Riding on the government’s encouragement of
sciences right from secondary school, the turn-around that would see the
country’s technological development could be happening in these nascent
efforts that are documented everyday.
Different government and non-governmental
organisations have come up with innovations that are expected to better
Ugandans lives. These range from social, economic and technological
undertakings.
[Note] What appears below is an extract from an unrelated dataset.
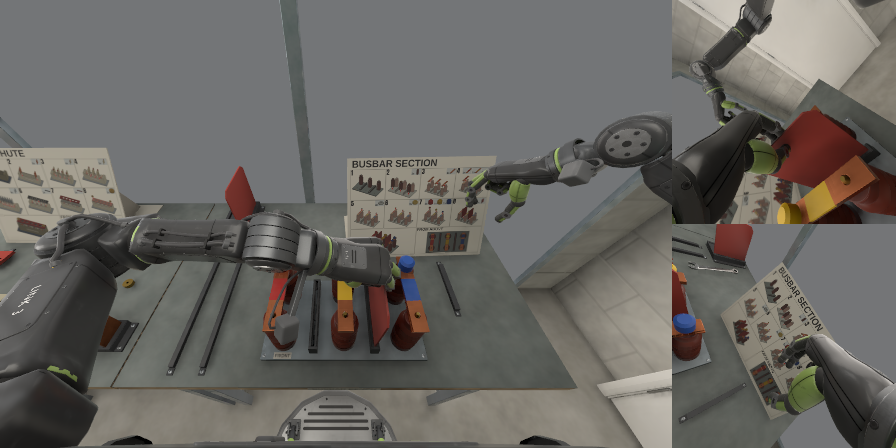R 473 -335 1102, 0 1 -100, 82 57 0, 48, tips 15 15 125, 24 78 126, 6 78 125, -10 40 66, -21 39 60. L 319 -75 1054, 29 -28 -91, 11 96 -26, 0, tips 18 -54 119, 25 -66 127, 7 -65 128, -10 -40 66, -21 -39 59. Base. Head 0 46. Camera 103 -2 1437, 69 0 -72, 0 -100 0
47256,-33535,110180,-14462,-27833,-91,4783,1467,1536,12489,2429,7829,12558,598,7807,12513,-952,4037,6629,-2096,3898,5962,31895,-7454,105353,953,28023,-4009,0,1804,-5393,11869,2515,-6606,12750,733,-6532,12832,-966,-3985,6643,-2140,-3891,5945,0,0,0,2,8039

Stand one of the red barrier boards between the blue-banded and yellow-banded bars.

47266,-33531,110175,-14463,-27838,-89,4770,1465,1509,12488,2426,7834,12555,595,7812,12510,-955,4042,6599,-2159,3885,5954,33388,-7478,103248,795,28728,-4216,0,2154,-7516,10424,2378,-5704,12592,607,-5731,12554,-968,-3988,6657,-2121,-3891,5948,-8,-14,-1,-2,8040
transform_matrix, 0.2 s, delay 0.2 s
The Daily Monitor looks at some innovations and inventions
that have made an impact in 2013, assessing their impact on the local
person.
Mobile Telephones for Improved Safe Water Access
(M4W): The M4W project gives information on water and sanitation to
stakeholders to carry out inspections basing on the set guidelines of
the Ministry of Water and Environment.
Millions of Ugandans lack clean water, especially
those in rural areas and by this innovation, local communities can get
information easily on how to treat water and protect water sources from
contamination.
MensPreg: This innovation created by students
Joyce Nambalirwa and Daniel Dut (International Health Sciences
University) is meant to help women understand their fertility and in so
doing, lead to good decisions in family planning.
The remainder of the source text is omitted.